My recommended order of ingredients to get the best-tasting, smoothest drink:

  1. Make your espresso pour. Most standard espresso machines will make two shots at a time, and most espresso drinks are made with two shots. I like my drinks strong and I’ve been drinking coffee a long time, so I use four for my drinks.
  2. Measure out your sugar-free flavor and pour into steaming hot espresso. Mix well to evenly distribute flavor. I’ve found, depending on the flavor, that 1/2 to 3/4 oz. sugar-free Torani syrup is a perfect amount for a standard drink-size latte.
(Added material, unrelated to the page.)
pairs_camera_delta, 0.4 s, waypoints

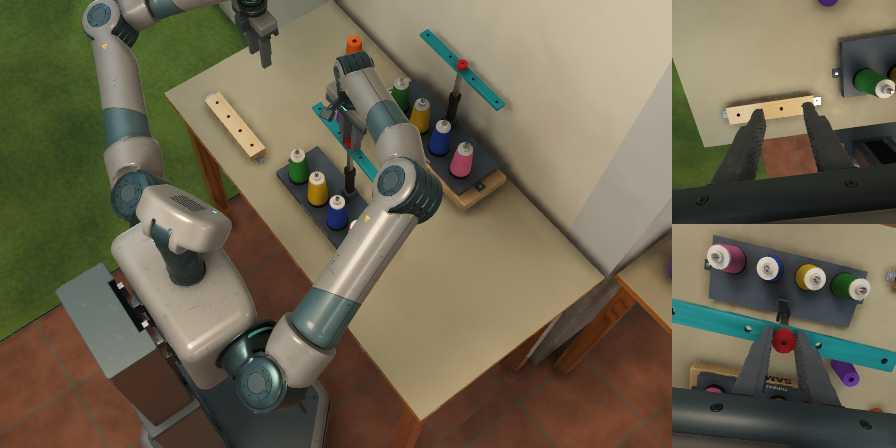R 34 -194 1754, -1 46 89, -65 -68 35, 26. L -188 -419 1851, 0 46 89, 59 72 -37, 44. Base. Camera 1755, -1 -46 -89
My favorite flavors are vanilla and salted caramel (sometimes together).
  3. Set espresso and flavoring mixture aside.
  4. Fill a standard cup, glass or travel beverage container completely with ice. The larger the ice cubes, the better. Using enough ice (and large cubes, if possible) is important because if you don’t use enough, when you mix in the hot espresso your ice will melt and you’ll end up with diluted espresso and a lukewarm drink. More ice = more cold surface area to cool the espresso more quickly, so the ice doesn’t all melt at once, and then it will stick around to keep your drink cold while you consume it.
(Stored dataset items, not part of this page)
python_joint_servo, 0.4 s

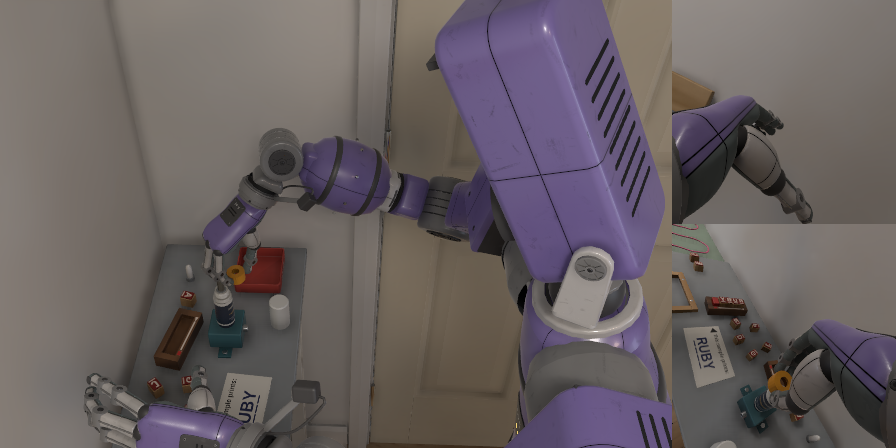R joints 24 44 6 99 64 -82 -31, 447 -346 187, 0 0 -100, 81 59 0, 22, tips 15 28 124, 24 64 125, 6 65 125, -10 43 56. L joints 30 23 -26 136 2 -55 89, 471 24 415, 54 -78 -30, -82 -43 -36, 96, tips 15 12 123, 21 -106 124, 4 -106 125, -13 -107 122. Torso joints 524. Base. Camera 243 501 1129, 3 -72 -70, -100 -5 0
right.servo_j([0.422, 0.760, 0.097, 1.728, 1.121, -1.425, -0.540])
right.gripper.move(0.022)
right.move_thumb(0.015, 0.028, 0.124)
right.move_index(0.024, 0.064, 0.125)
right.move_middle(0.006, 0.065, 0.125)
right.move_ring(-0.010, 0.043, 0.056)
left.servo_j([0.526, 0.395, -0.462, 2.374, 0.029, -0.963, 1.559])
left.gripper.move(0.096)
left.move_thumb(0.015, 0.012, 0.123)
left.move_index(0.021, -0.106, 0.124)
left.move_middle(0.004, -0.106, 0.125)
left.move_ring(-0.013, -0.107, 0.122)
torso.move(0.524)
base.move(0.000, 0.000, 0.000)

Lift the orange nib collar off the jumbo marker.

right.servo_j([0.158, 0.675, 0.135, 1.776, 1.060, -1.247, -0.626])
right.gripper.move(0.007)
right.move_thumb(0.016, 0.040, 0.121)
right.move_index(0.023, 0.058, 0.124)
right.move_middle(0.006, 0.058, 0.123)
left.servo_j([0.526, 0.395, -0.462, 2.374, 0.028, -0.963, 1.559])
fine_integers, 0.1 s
  5. Pour milk into your ice-filled glass until it’s about 1/2 full. Pouring the milk in first is another way to keep things colder overall and prevent melting and dilution of your flavors.
  6. Pour espresso & flavoring mixture into the glass.
  7. Add ice if more is needed and mix well. Enjoy your high quality sugar-free latte and flip Starbucks the bird.
  8. Optional: You may find your drink isn’t quite sweet enough to your liking once you try it. You can either add more flavoring until the sweetness is to your satisfaction, or you can add a little bit of liquid Stevia, which I’ve found both sweetens the drink and brings out the flavoring a little more.